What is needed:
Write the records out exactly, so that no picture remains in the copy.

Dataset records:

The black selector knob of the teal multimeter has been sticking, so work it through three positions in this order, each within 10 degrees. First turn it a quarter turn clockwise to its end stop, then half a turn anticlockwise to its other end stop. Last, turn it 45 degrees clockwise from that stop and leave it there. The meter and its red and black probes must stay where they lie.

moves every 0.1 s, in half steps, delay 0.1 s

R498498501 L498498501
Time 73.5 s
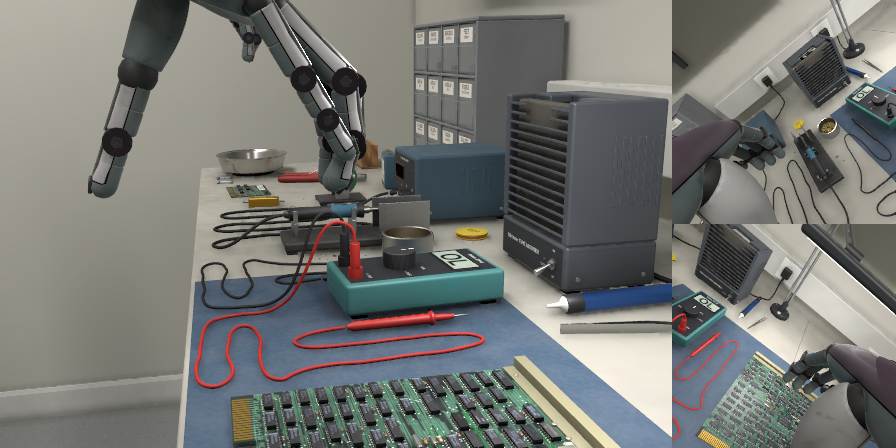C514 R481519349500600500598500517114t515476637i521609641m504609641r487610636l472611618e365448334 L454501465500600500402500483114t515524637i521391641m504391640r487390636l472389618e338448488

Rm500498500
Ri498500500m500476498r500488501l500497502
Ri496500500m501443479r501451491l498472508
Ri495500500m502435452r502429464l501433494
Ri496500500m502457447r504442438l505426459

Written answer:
The black selector knob of the teal multimeter has been sticking, so work it through three positions in this order, each within 10 degrees. First turn it a quarter turn clockwise to its end stop, then half a turn anticlockwise to its other end stop. Last, turn it 45 degrees clockwise from that stop and leave it there. The meter and its red and black probes must stay where they lie.

moves every 0.1 s, in half steps, delay 0.1 s

R498498501 L498498501
Time 73.5 s
C514 R481519349500600500598500517114t515476637i521609641m504609641r487610636l472611618e365448334 L454501465500600500402500483114t515524637i521391641m504391640r487390636l472389618e338448488

Rm500498500
Ri498500500m500476498r500488501l500497502
Ri496500500m501443479r501451491l498472508
Ri495500500m502435452r502429464l501433494
Ri496500500m502457447r504442438l505426459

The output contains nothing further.